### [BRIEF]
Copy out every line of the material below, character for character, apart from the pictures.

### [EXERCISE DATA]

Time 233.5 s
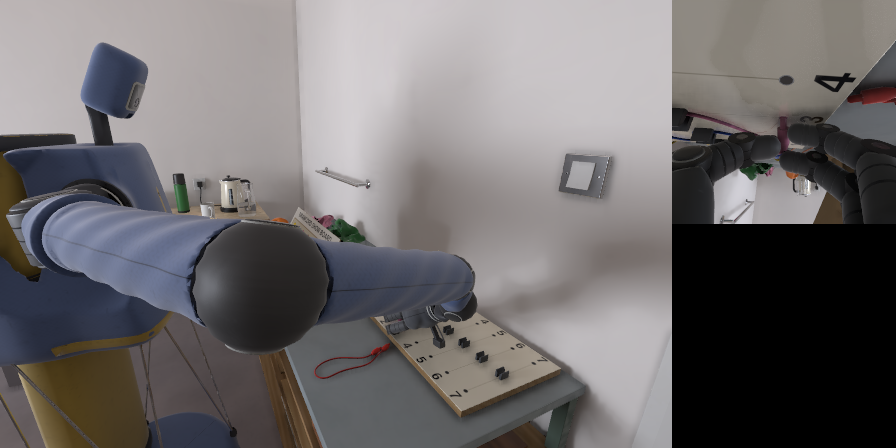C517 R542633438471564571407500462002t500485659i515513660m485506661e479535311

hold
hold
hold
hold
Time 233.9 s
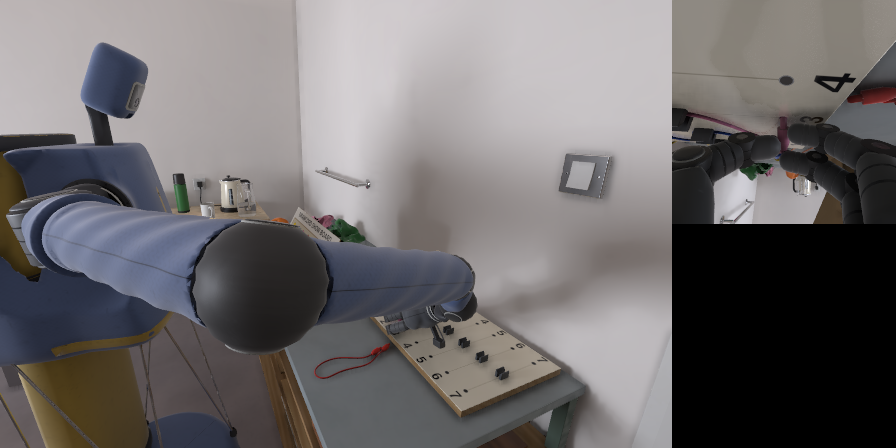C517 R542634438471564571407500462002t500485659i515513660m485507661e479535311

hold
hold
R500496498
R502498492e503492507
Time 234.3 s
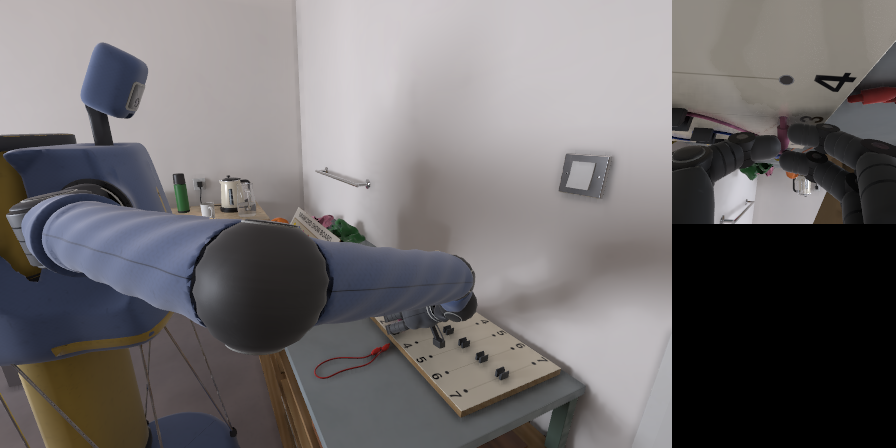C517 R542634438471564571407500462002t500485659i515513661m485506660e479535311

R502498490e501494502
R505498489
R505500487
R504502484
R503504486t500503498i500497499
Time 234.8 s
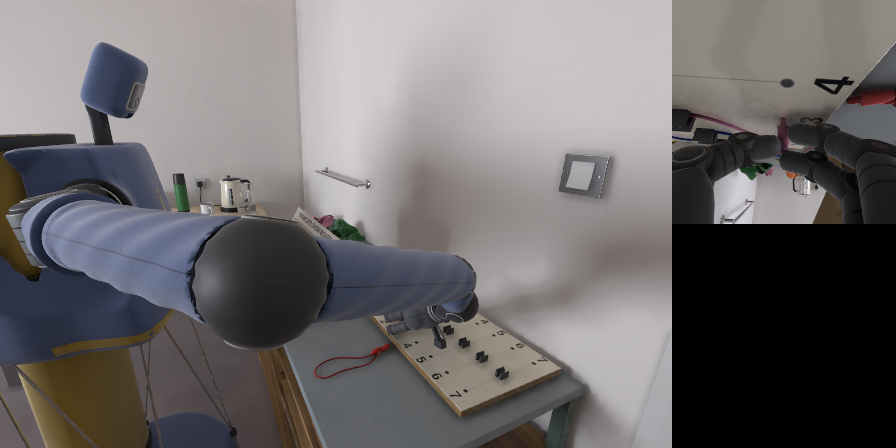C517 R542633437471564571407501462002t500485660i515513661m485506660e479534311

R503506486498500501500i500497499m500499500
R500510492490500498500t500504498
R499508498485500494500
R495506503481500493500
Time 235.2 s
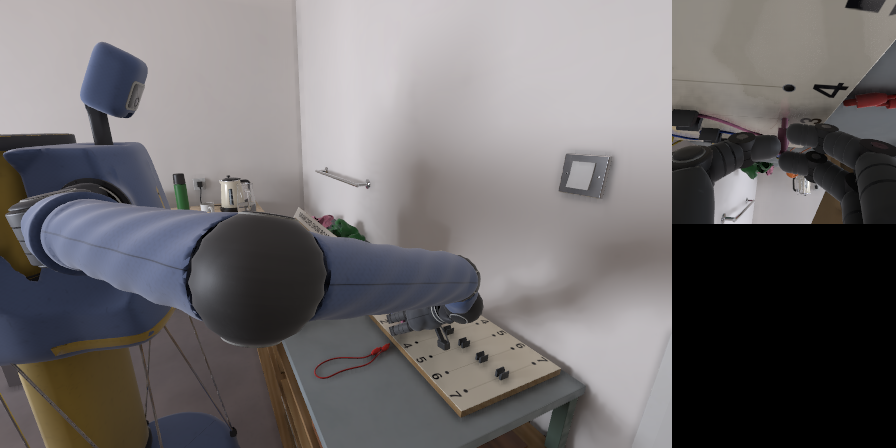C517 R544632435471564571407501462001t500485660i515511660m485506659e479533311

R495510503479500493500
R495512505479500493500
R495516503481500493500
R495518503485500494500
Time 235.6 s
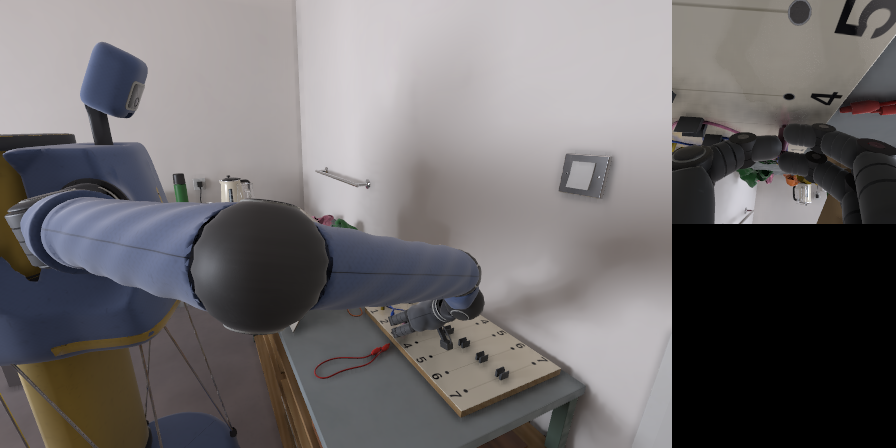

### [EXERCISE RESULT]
Time 233.5 s
C517 R542633438471564571407500462002t500485659i515513660m485506661e479535311

hold
hold
hold
hold
Time 233.9 s
C517 R542634438471564571407500462002t500485659i515513660m485507661e479535311

hold
hold
R500496498
R502498492e503492507
Time 234.3 s
C517 R542634438471564571407500462002t500485659i515513661m485506660e479535311

R502498490e501494502
R505498489
R505500487
R504502484
R503504486t500503498i500497499
Time 234.8 s
C517 R542633437471564571407501462002t500485660i515513661m485506660e479534311

R503506486498500501500i500497499m500499500
R500510492490500498500t500504498
R499508498485500494500
R495506503481500493500
Time 235.2 s
C517 R544632435471564571407501462001t500485660i515511660m485506659e479533311

R495510503479500493500
R495512505479500493500
R495516503481500493500
R495518503485500494500
Time 235.6 s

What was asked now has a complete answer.